AMPG Laporkan Akun Medsos Penghina Ketua Umum Golkar ke Polda Metro Jaya

Fajarasia.id  — Pengurus Pusat Angkatan Muda Pembaharuan Golkar (AMPG) mendatangi Polda Metro Jaya pada Senin (20/10/2025) untuk melaporkan sejumlah akun media sosial yang diduga menyebarkan konten penghinaan terhadap Ketua Umum Partai Golkar, Bahlil Lahadalia. Wakil Ketua Umum AMPG, Sedek Bahta, menyampaikan bahwa laporan ini merupakan tindak lanjut dari serangan daring yang dinilai terstruktur dan masif.

Konten Bernuansa Penghinaan Dalam keterangannya, Sedek menjelaskan bahwa pihaknya telah melakukan konsultasi dengan Direktorat Siber Polda Metro Jaya dan menyerahkan sejumlah barang bukti berupa tangkapan layar unggahan yang dianggap merendahkan martabat Bahlil. “Konten-konten tersebut diduga melanggar ketentuan dalam Pasal 27 dan 28 UU ITE serta Pasal 310 KUHP,” ujarnya.

Langkah Hukum Didahului Somasi AMPG menyatakan bahwa sebelum melangkah ke jalur hukum, mereka telah mengirimkan somasi kepada pemilik akun-akun tersebut.

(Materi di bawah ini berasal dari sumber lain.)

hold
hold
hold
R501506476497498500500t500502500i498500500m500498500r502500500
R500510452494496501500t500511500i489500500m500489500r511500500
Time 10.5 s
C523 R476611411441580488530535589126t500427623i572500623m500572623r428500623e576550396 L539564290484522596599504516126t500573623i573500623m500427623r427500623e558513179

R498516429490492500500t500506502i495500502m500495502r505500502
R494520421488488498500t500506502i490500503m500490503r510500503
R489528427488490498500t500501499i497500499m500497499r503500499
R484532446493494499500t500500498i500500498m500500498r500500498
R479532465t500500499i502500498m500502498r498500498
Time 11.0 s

Beberapa di antaranya telah bersikap kooperatif dan menghapus unggahan yang dimaksud. Namun, karena masih ada akun lain yang terus menyebarkan konten serupa, laporan resmi pun dibuat.

Jumlah Akun dan Bukti Awal Sedek menyebutkan bahwa lima hingga tujuh akun telah dilaporkan dalam tahap awal, dan jumlah tersebut kemungkinan akan bertambah seiring proses penelusuran. Ia menambahkan bahwa identitas akun dan bukti digital telah diserahkan kepada penyidik, namun tidak akan dipublikasikan demi menjaga proses hukum.

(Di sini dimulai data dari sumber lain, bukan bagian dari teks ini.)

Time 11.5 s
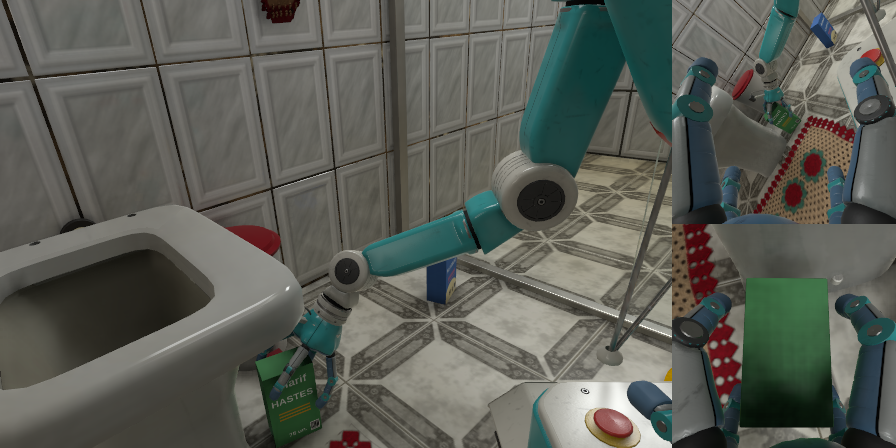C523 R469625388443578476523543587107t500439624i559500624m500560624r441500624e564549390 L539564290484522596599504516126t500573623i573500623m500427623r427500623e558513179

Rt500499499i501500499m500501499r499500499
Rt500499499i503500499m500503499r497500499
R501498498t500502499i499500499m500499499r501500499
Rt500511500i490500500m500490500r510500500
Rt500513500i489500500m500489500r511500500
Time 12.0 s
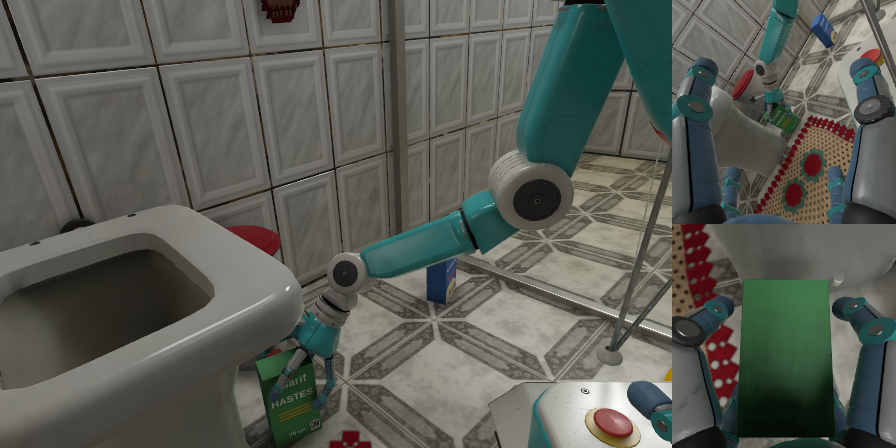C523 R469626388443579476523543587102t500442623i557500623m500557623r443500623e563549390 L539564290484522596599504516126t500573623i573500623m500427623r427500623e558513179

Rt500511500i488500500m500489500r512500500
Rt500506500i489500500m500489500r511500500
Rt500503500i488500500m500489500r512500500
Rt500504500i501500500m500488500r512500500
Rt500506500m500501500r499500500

Bukan Anti Kritik Menanggapi kemungkinan anggapan bahwa laporan ini merupakan bentuk pembatasan kebebasan berpendapat, Sedek menegaskan bahwa langkah hukum ini bukanlah bentuk anti kritik. “Kami menghargai kritik yang konstruktif, namun penghinaan terhadap pribadi dan institusi tidak bisa ditoleransi,” tegasnya.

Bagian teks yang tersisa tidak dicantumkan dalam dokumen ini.